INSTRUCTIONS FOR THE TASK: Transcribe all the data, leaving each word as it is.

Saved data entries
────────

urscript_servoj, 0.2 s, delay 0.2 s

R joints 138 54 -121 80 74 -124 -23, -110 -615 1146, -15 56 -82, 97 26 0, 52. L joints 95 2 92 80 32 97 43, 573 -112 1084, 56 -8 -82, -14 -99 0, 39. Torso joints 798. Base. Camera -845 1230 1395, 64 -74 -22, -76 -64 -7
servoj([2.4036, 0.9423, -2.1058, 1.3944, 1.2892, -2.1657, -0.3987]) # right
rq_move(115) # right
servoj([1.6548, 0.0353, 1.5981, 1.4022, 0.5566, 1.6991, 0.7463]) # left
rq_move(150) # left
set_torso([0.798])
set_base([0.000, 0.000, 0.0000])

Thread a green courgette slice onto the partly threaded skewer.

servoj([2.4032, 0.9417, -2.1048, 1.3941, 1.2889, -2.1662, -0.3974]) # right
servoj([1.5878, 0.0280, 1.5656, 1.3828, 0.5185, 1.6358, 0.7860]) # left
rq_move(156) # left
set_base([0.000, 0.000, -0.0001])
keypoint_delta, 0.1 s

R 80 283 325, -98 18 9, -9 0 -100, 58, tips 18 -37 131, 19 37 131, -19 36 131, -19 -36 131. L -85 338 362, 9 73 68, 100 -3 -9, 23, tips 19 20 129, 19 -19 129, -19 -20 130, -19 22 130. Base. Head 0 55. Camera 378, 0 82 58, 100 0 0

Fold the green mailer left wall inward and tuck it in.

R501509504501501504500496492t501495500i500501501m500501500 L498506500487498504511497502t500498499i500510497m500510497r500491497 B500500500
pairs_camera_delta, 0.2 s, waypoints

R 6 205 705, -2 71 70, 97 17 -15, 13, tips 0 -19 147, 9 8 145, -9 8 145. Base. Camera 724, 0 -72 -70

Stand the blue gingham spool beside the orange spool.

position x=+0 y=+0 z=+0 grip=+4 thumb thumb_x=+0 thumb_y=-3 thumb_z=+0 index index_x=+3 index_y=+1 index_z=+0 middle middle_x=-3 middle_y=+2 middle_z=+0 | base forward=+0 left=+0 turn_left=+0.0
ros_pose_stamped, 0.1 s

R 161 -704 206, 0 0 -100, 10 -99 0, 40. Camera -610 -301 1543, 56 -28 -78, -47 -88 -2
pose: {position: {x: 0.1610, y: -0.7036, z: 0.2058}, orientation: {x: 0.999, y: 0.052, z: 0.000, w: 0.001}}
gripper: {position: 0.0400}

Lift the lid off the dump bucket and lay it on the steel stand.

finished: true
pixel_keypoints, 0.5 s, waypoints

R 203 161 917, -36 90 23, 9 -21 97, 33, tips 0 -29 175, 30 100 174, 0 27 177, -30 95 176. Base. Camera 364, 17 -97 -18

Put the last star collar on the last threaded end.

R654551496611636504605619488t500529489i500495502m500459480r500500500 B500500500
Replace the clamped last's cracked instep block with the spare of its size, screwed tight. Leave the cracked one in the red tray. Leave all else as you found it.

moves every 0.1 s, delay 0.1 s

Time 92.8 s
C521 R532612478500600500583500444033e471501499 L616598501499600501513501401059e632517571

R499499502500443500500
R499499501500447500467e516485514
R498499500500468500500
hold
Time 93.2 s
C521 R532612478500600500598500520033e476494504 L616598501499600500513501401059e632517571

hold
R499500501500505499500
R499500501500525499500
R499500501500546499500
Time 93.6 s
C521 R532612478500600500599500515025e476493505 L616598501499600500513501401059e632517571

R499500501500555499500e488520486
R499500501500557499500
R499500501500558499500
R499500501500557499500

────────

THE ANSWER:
urscript_servoj, 0.2 s, delay 0.2 s

R joints 138 54 -121 80 74 -124 -23, -110 -615 1146, -15 56 -82, 97 26 0, 52. L joints 95 2 92 80 32 97 43, 573 -112 1084, 56 -8 -82, -14 -99 0, 39. Torso joints 798. Base. Camera -845 1230 1395, 64 -74 -22, -76 -64 -7
servoj([2.4036, 0.9423, -2.1058, 1.3944, 1.2892, -2.1657, -0.3987]) # right
rq_move(115) # right
servoj([1.6548, 0.0353, 1.5981, 1.4022, 0.5566, 1.6991, 0.7463]) # left
rq_move(150) # left
set_torso([0.798])
set_base([0.000, 0.000, 0.0000])

Thread a green courgette slice onto the partly threaded skewer.

servoj([2.4032, 0.9417, -2.1048, 1.3941, 1.2889, -2.1662, -0.3974]) # right
servoj([1.5878, 0.0280, 1.5656, 1.3828, 0.5185, 1.6358, 0.7860]) # left
rq_move(156) # left
set_base([0.000, 0.000, -0.0001])
keypoint_delta, 0.1 s

R 80 283 325, -98 18 9, -9 0 -100, 58, tips 18 -37 131, 19 37 131, -19 36 131, -19 -36 131. L -85 338 362, 9 73 68, 100 -3 -9, 23, tips 19 20 129, 19 -19 129, -19 -20 130, -19 22 130. Base. Head 0 55. Camera 378, 0 82 58, 100 0 0

Fold the green mailer left wall inward and tuck it in.

R501509504501501504500496492t501495500i500501501m500501500 L498506500487498504511497502t500498499i500510497m500510497r500491497 B500500500
pairs_camera_delta, 0.2 s, waypoints

R 6 205 705, -2 71 70, 97 17 -15, 13, tips 0 -19 147, 9 8 145, -9 8 145. Base. Camera 724, 0 -72 -70

Stand the blue gingham spool beside the orange spool.

position x=+0 y=+0 z=+0 grip=+4 thumb thumb_x=+0 thumb_y=-3 thumb_z=+0 index index_x=+3 index_y=+1 index_z=+0 middle middle_x=-3 middle_y=+2 middle_z=+0 | base forward=+0 left=+0 turn_left=+0.0
ros_pose_stamped, 0.1 s

R 161 -704 206, 0 0 -100, 10 -99 0, 40. Camera -610 -301 1543, 56 -28 -78, -47 -88 -2
pose: {position: {x: 0.1610, y: -0.7036, z: 0.2058}, orientation: {x: 0.999, y: 0.052, z: 0.000, w: 0.001}}
gripper: {position: 0.0400}

Lift the lid off the dump bucket and lay it on the steel stand.

finished: true
pixel_keypoints, 0.5 s, waypoints

R 203 161 917, -36 90 23, 9 -21 97, 33, tips 0 -29 175, 30 100 174, 0 27 177, -30 95 176. Base. Camera 364, 17 -97 -18

Put the last star collar on the last threaded end.

R654551496611636504605619488t500529489i500495502m500459480r500500500 B500500500
Replace the clamped last's cracked instep block with the spare of its size, screwed tight. Leave the cracked one in the red tray. Leave all else as you found it.

moves every 0.1 s, delay 0.1 s

Time 92.8 s
C521 R532612478500600500583500444033e471501499 L616598501499600501513501401059e632517571

R499499502500443500500
R499499501500447500467e516485514
R498499500500468500500
hold
Time 93.2 s
C521 R532612478500600500598500520033e476494504 L616598501499600500513501401059e632517571

hold
R499500501500505499500
R499500501500525499500
R499500501500546499500
Time 93.6 s
C521 R532612478500600500599500515025e476493505 L616598501499600500513501401059e632517571

R499500501500555499500e488520486
R499500501500557499500
R499500501500558499500
R499500501500557499500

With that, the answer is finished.